Seminar Title: Mini-batch Estimation for Deep Cox Models
Abstract:
Powered by modern deep learning techniques, deep Cox neural networks (Cox-NNs) have become widely used in survival analysis, particularly for applications using high-dimensional features such as dynamically predicting time-to-disease onset from time-varying medical images. In practice, Cox-NNs are typically trained using mini-batch stochastic gradient descent (SGD) algorithm, where model parameters are updated iteratively based on incomplete risk set information from small batches of data. However, the Cox partial likelihood relies on the full risk set. This makes the theoretical justification for mini-batch SGD far from obvious and largely unresolved.

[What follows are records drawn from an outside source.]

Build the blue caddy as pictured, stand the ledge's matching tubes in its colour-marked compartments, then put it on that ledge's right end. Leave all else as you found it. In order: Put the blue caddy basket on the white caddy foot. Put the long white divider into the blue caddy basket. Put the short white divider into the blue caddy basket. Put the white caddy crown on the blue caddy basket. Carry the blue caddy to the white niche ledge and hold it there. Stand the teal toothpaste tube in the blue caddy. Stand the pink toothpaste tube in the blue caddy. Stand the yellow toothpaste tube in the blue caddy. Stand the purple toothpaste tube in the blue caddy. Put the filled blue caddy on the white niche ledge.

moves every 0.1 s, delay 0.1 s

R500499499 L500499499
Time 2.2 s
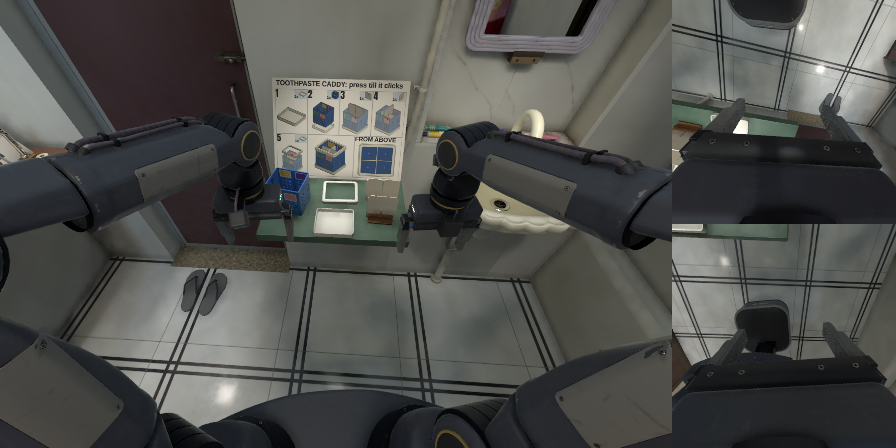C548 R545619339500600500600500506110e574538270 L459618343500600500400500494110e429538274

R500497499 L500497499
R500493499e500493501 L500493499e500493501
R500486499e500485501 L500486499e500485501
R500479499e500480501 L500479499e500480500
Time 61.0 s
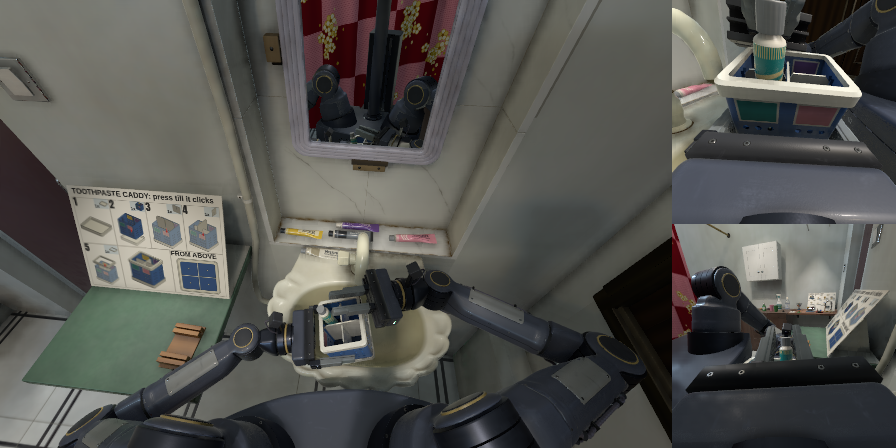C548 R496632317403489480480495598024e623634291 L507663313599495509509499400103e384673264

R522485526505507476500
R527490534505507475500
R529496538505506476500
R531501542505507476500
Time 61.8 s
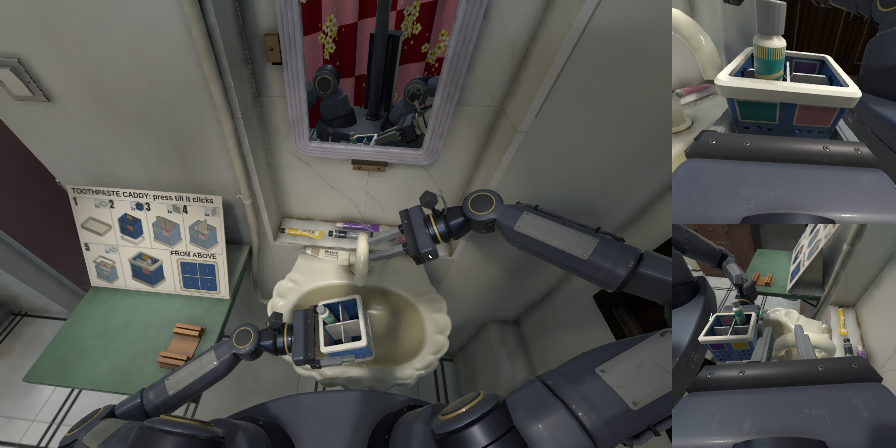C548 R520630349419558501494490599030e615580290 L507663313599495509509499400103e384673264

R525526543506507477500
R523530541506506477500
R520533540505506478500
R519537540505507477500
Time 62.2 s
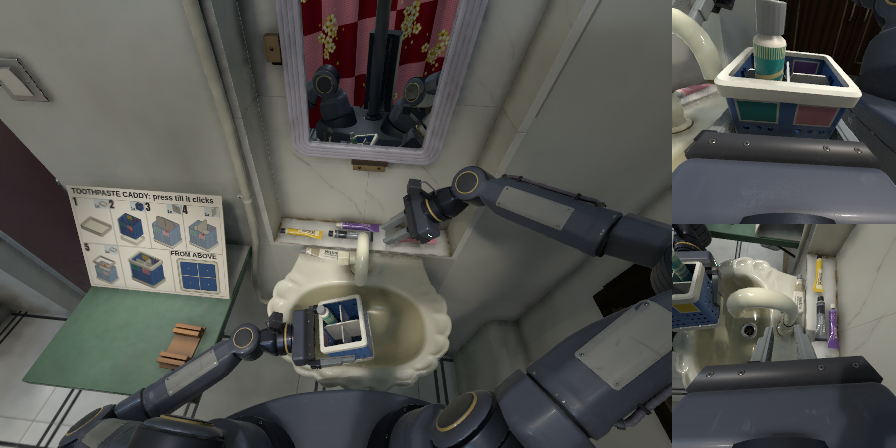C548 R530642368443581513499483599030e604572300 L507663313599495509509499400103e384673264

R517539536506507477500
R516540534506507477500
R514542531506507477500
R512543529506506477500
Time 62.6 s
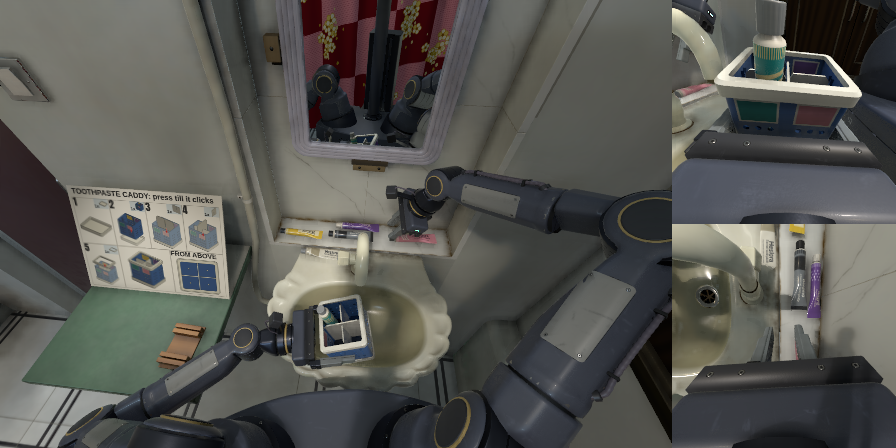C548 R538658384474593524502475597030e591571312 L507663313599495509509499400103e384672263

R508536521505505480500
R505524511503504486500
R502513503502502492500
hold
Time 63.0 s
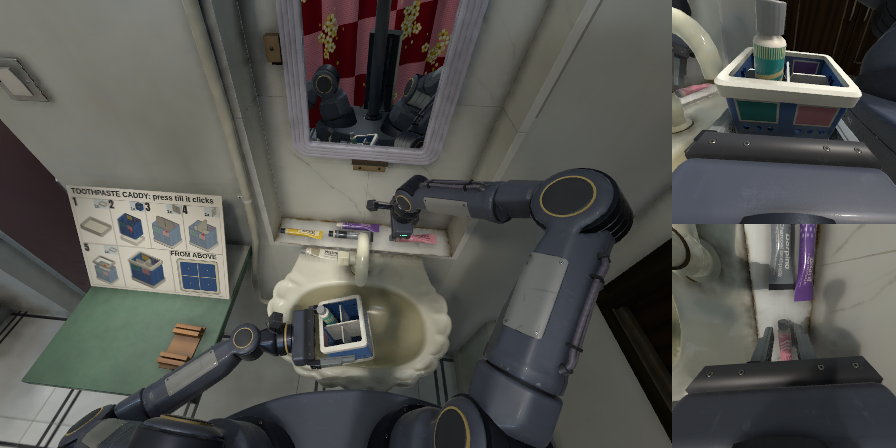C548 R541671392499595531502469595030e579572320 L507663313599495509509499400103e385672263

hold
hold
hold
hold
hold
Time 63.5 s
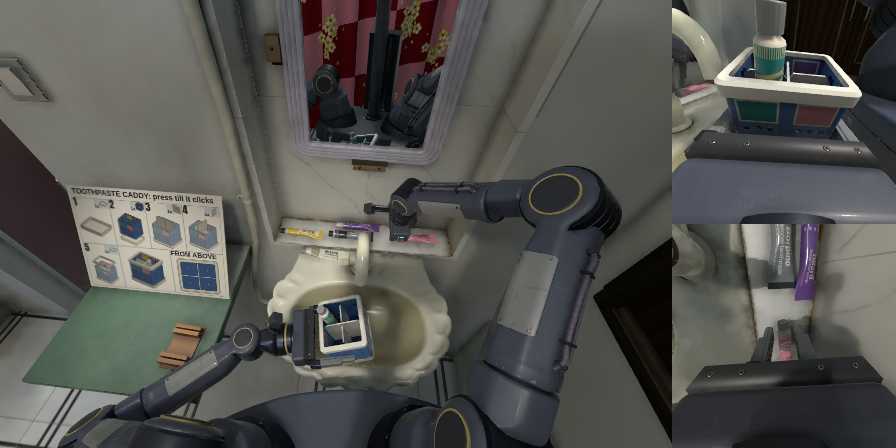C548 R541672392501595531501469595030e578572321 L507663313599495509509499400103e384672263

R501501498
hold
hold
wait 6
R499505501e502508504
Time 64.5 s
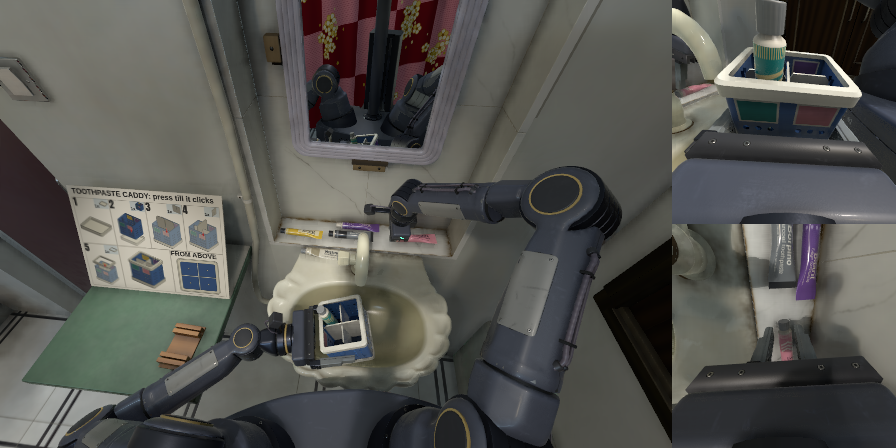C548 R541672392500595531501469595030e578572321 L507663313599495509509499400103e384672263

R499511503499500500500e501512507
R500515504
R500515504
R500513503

In this talk, I will show that mini-batch SGD training for Cox-NNs implicitly optimizes a new objective function that differs from the traditional partial likelihood. This leads to a new estimator for Cox models, namely, the mini-batch maximum partial likelihood estimator (mb-MPLE). I will present the statistical properties of mb-MPLE, reveal their dependence on the batch size, and provide practical guidance for hyper-parameter tuning in mini-batch training for Cox models. Finally, I will illustrate how insights from analyzing mb-MPLE naturally motivates a broader and more flexible rank-based statistical framework for prediction tasks.